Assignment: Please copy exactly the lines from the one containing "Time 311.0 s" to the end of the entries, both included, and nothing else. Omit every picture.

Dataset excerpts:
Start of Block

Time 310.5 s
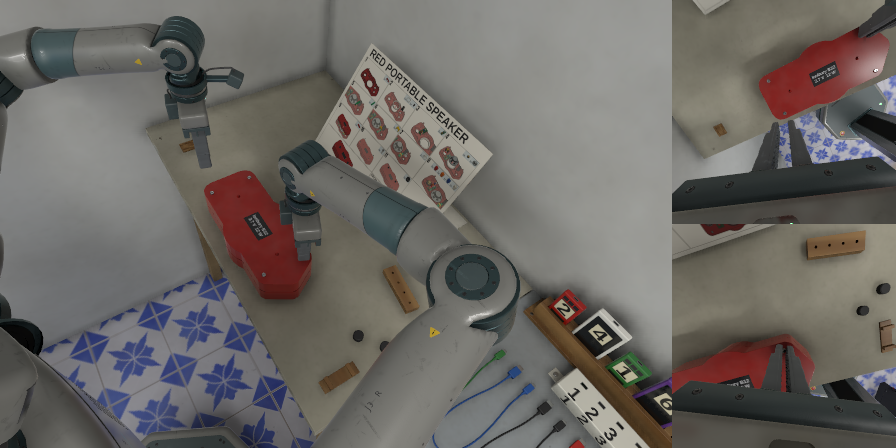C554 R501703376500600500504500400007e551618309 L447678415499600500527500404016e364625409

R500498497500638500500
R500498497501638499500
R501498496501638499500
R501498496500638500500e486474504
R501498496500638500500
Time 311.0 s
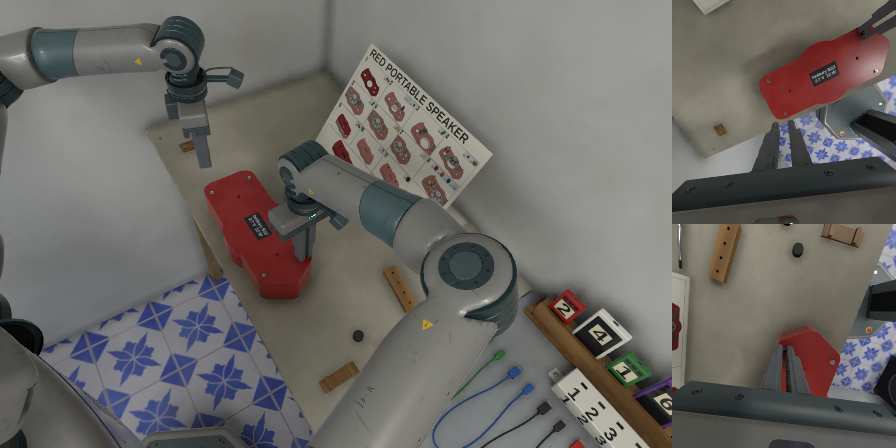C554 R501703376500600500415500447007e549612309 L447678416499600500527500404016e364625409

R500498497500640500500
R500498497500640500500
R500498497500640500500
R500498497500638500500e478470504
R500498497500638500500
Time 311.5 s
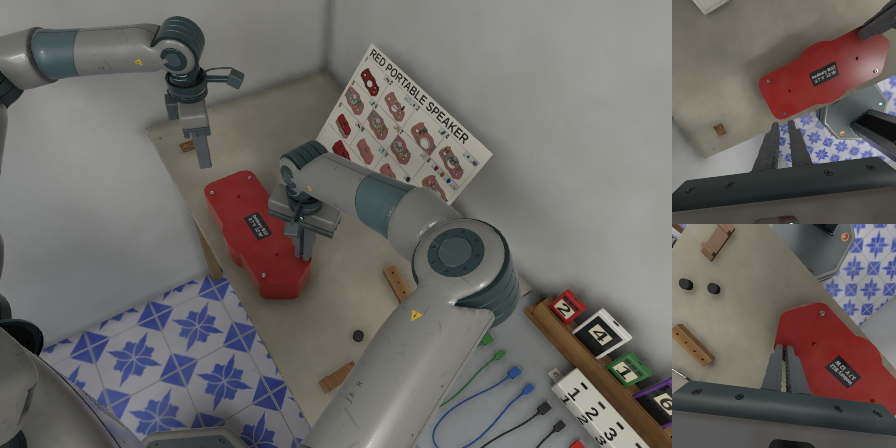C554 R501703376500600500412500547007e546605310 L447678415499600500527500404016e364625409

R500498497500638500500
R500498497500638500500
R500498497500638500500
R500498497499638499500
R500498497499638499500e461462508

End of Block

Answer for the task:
Time 311.0 s
C554 R501703376500600500415500447007e549612309 L447678416499600500527500404016e364625409

R500498497500640500500
R500498497500640500500
R500498497500640500500
R500498497500638500500e478470504
R500498497500638500500
Time 311.5 s
C554 R501703376500600500412500547007e546605310 L447678415499600500527500404016e364625409

R500498497500638500500
R500498497500638500500
R500498497500638500500
R500498497499638499500
R500498497499638499500e461462508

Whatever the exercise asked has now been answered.